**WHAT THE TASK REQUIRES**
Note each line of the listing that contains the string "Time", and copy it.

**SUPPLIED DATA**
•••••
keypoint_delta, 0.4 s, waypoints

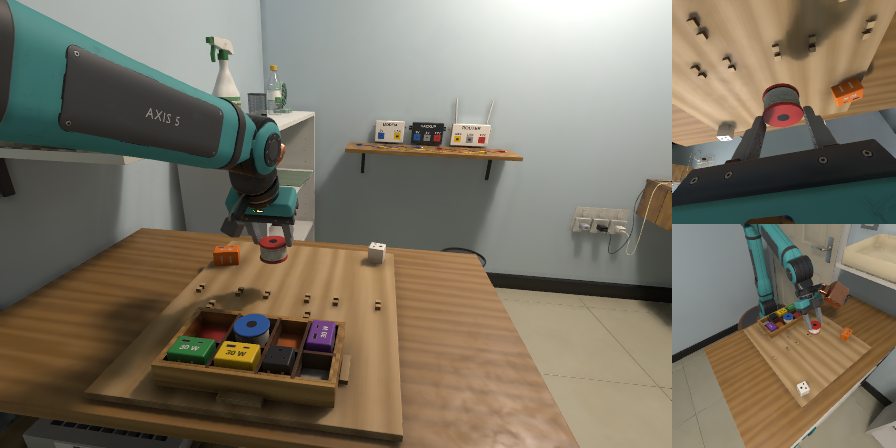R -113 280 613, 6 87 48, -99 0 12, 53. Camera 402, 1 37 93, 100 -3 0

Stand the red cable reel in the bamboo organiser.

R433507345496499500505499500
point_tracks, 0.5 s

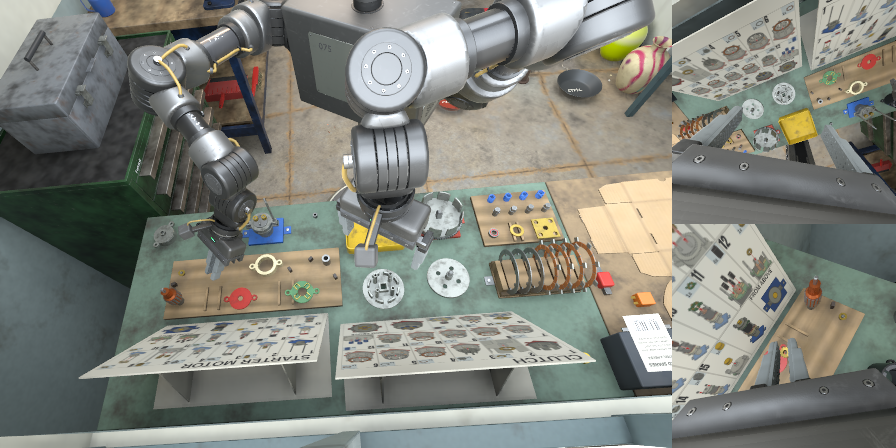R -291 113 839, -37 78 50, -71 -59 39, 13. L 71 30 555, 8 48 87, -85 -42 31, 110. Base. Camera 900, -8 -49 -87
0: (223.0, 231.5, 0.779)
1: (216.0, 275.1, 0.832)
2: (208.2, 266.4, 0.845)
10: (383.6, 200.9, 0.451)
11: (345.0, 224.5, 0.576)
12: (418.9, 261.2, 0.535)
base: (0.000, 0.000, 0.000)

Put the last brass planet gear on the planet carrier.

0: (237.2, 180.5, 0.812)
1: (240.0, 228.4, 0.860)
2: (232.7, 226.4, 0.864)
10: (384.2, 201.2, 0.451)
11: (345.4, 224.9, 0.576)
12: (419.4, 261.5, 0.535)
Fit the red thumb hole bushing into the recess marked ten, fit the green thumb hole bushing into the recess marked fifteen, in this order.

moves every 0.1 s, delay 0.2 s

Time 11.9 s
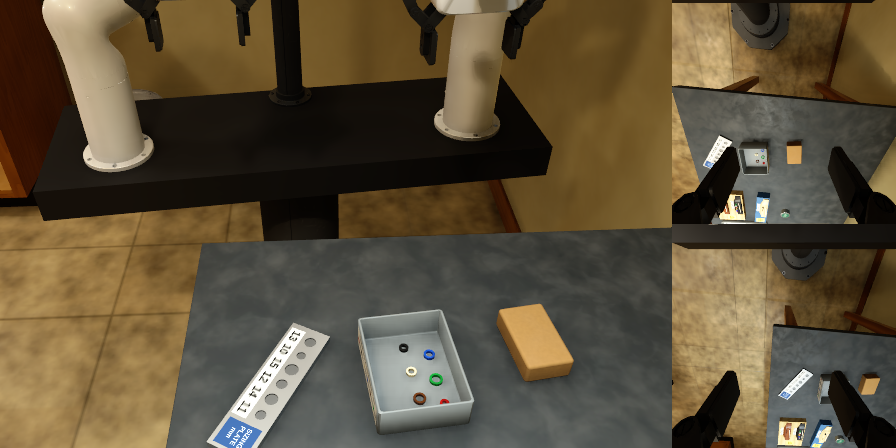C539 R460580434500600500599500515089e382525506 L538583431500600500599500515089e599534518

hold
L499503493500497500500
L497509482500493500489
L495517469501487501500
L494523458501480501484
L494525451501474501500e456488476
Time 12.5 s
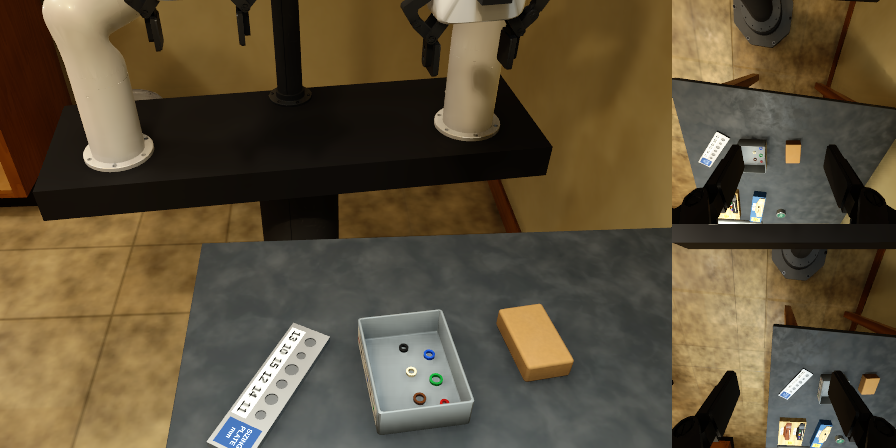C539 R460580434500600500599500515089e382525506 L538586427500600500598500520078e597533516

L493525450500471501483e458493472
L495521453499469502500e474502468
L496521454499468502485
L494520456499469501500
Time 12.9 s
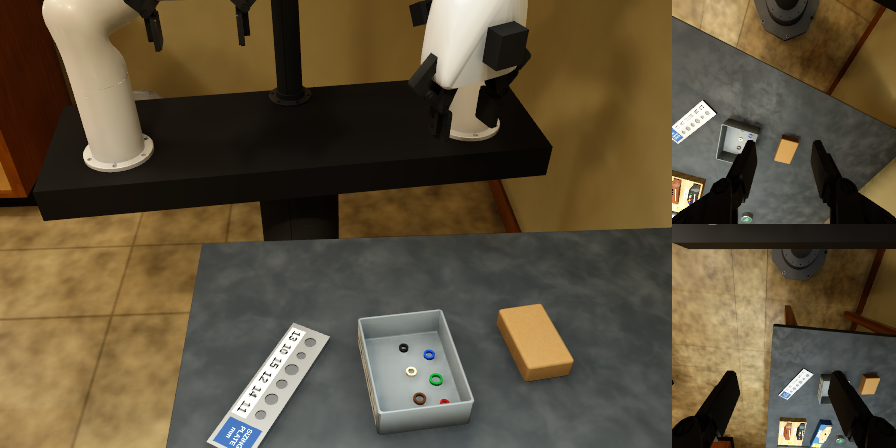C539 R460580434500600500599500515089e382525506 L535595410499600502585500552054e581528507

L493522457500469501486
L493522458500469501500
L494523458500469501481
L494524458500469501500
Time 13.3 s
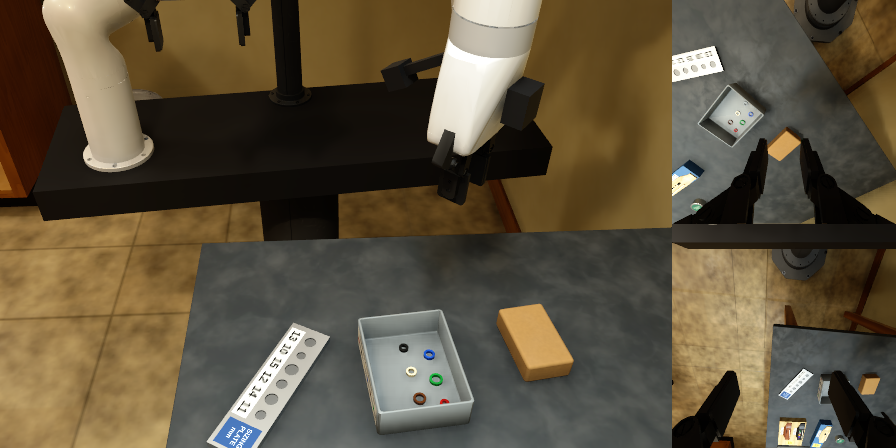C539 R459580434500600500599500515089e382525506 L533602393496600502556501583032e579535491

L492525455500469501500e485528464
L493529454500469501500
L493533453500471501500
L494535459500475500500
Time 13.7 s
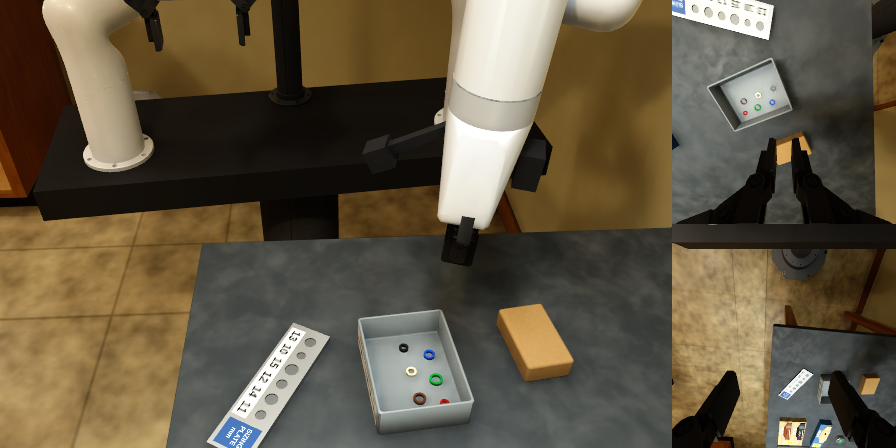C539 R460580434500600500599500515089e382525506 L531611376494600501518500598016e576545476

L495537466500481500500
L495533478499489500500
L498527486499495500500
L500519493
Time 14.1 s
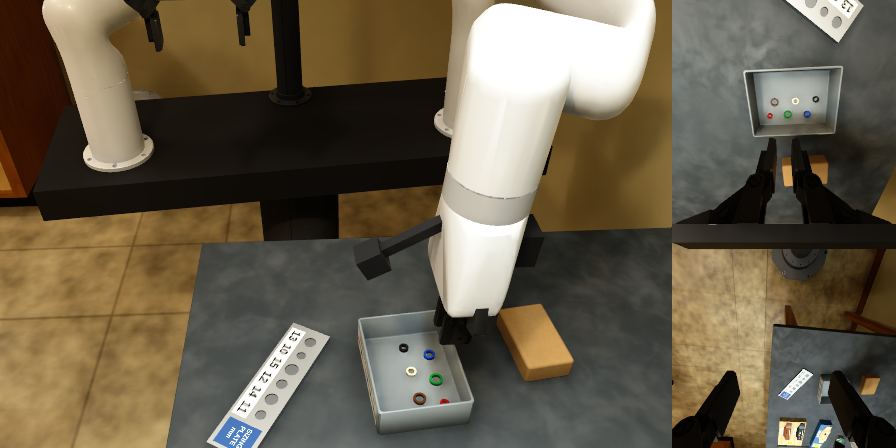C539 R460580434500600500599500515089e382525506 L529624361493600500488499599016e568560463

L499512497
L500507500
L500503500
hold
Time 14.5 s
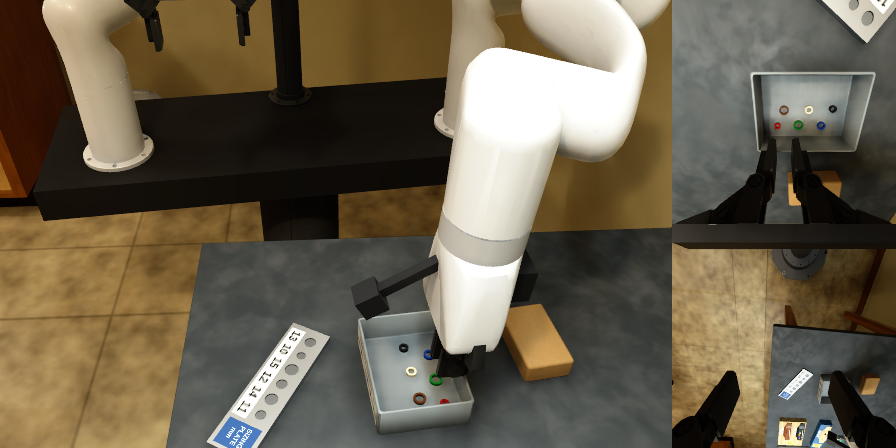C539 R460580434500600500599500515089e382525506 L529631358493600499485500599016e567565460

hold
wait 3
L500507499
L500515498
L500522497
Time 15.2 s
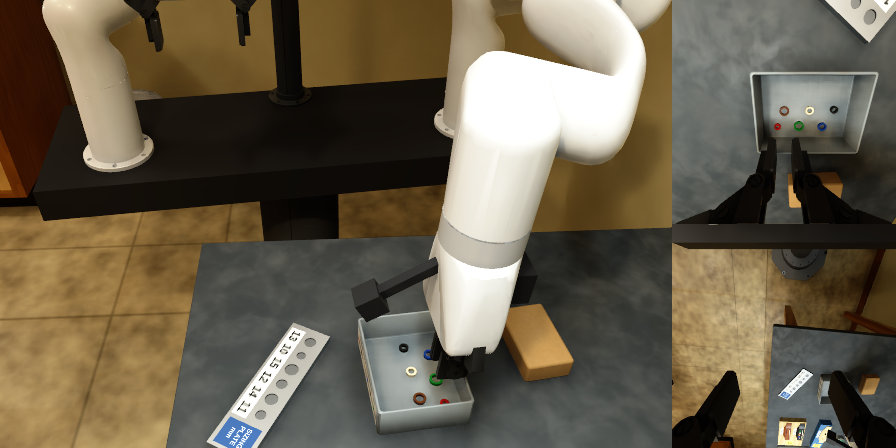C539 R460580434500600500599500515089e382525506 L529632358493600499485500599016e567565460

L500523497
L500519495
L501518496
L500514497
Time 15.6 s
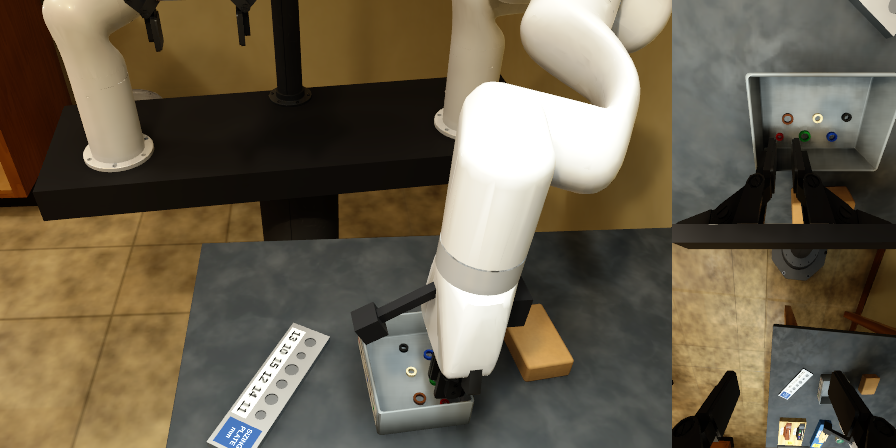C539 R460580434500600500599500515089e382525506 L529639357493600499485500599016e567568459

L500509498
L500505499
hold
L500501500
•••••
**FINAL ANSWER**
Time 11.9 s
Time 12.5 s
Time 12.9 s
Time 13.3 s
Time 13.7 s
Time 14.1 s
Time 14.5 s
Time 15.2 s
Time 15.6 s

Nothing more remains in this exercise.